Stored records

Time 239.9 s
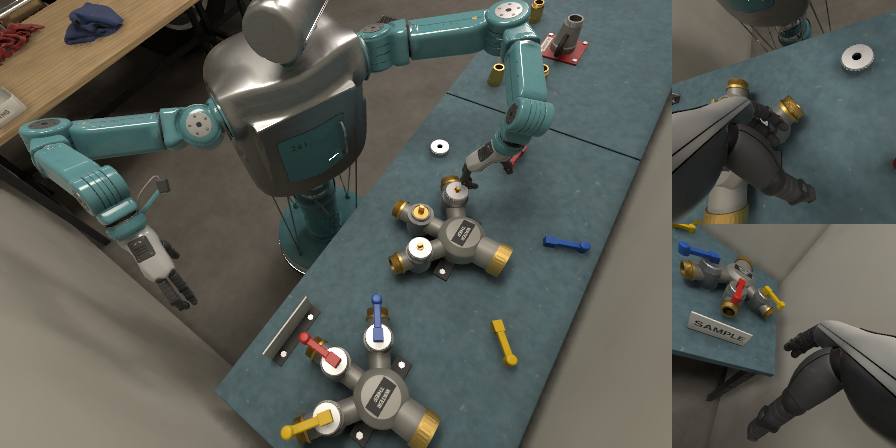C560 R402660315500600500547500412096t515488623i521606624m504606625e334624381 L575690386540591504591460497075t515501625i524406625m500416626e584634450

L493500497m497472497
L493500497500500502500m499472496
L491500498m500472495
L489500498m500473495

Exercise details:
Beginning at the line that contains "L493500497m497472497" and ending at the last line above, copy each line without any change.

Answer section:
L493500497m497472497
L493500497500500502500m499472496
L491500498m500472495
L489500498m500473495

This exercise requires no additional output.